Ничего особенного, конечно, гримасы чёрного пиара, но всё-таки неприятно.
На ковре возле рабынь примостился старый приятель генерала мэр Раздольска Зашибалов. Пожилой сатир развлекался тем, что пощипывал пухлых блондинок за разные укромные места, отвлекая их от работы, а у одной, расшалившись, сорвал с лобка пучок кудрявых волосков, отчего рабыня завизжала дурным голосом. Генерала раздражало легкомыслие Зашибалова, но он терпел, зная, что игрун не угомонится, пока не распалит себя до предела. Отчасти ему сочувствовал. Увы, детские забавы – это всё, на что способен бедолага. Генерал наслаждался любимым лакомством, сосал черносливину, потом разгрызал вместе с косточкой ядрёными зубами и проглатывал. Его личный медик, итальянец синьор Пиколо, уверял, что ничего нет лучше для нормального стула, чем перетолчённый таким образом чернослив.
Одна из рабынь неосторожно прихватила кожу на лодыжке, и, почувствовав боль, Анупряк-оглы резко пнул её ступнёй в грудь. Женщина опрокинулась на ковёр и потянула за собой Зашибалова, захрюкавшего от удовольствия.
– Оставь их, наконец, в покое, Зиновий, – не выдержал генерал, выпрямился и спустил ноги с ложа. Запахнул парчовый халат.
– Пошли прочь! – рыкнул он на рабынь, и те с такой быстротой исчезли, что показалось, ушли сквозь стену.
Генерал перебрался за низкий ореховый столик, накрытый для угощения.
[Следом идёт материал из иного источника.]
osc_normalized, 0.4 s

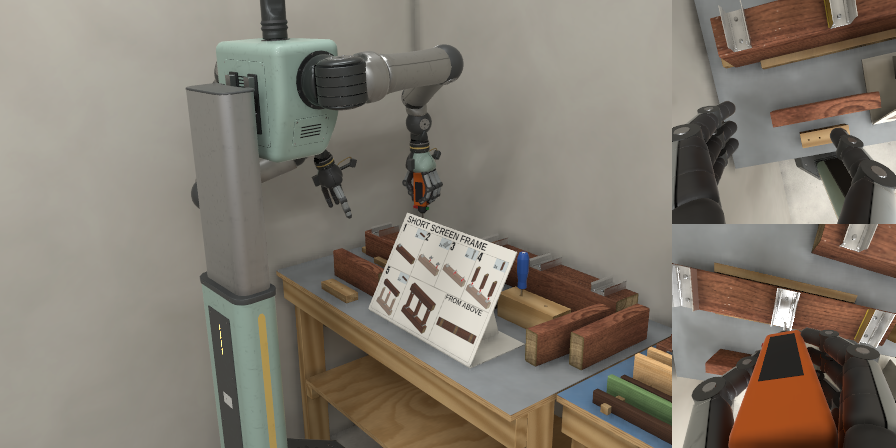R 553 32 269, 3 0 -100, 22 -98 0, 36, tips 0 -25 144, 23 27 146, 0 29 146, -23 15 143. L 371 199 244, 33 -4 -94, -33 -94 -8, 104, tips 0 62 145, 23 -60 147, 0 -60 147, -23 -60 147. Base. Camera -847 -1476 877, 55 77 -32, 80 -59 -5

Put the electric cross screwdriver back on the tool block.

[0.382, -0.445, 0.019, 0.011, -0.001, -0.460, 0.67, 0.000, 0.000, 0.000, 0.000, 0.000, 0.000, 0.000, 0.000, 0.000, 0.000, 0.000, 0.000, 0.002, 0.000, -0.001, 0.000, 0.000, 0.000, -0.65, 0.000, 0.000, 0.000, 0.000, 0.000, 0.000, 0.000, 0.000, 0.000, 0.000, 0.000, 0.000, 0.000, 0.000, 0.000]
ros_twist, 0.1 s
Туда же переполз Зиновий Германович, всё ещё перевозбуждённый, посиневший, как мертвяк.
– Напрасно ты так, Ануприй-джан, – с укором сказал он. – Сбил с волны. В кои-то веки… Я ведь чувствовал, чувствовал – вот-вот, и получится. Уже был почти наготове.
– Будет тебе, Зина, – скривился генерал. – Сколько раз тебе так казалось, а толку?.. Пиколу надо слушать, виагру с водкой пить, а ты не слушаешься. Ты никого не слушаешься, Зиновий. У тебя скверный характер. Вешать пора.
– От виагры у меня изжога, – пожаловался мэр. – Если пить. А от инъекций – судороги. Тупик. Но я надежды не теряю. Есть и другие средства.
Анупряк-оглы догадывался, о чём речь, но ему надоело без конца обсуждать личные проблемы Зиновия, на которых тот особенно зациклился после того, как остался не у дел.